9. Pour infirmer l'ordonnance et constater la caducité de la déclaration d'appel, l'arrêt, après avoir relevé que M. [O] avait adressé au greffe ses premières conclusions le 6 septembre 2019 sous le numéro de RG 19/07797, retient qu'il n'a jamais remis de conclusions d'appelant au greffe ni ne les a notifiées à son contradicteur en application des articles 908 et 911 du code de procédure civile, et que la notification éventuelle de conclusions dans le dossier 19/7797 ne saurait pallier leur absence dans le premier dossier, ni entraîner une quelconque régularisation procédurale.
10. En statuant ainsi, alors qu'elle constatait que l'appelant avait remis ses conclusions dans le délai requis par l'article 908 précité à compter de la déclaration d'appel, la cour d'appel a violé les textes susvisés.
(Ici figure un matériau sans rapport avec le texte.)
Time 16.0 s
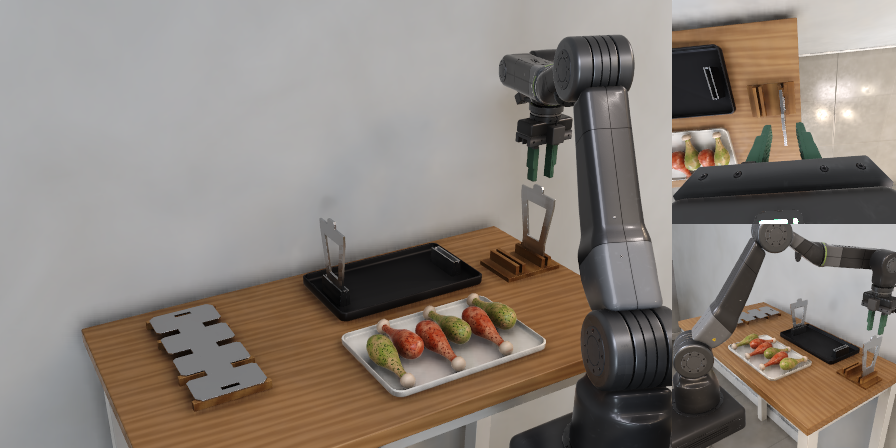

PAR CES MOTIFS, et sans qu'il y ait lieu de statuer sur les autres griefs du pourvoi, la Cour :
CASSE ET ANNULE, en toutes ses dispositions, l'arrêt rendu le 27 octobre 2021, entre les parties, par la cour d'appel de Paris ;
Remet l'affaire et les parties dans l'état où elles se trouvaient avant cet arrêt et les renvoie devant la cour d'appel de Paris autrement composée ;
Condamne l'association Aglaë et Bucéphale aux dépens ;
En application de l'article 700 du code de procédure civile, condamne l'association Aglaë et Bucéphale à payer à Me Bardoul la somme de 3 000 euros ;
Dit que sur les diligences du procureur général près la Cour de cassation, le présent arrêt sera transmis pour être transcrit en marge ou à la suite de l'arrêt cassé ;
Ainsi fait et jugé par la Cour de cassation, deuxième chambre civile, et prononcé publiquement le douze juin deux mille vingt-cinq par mise à disposition de l'arrêt au greffe de la Cour, les parties ayant été préalablement avisées dans les conditions prévues au deuxième alinéa de l'article 450 du code de procédure civile.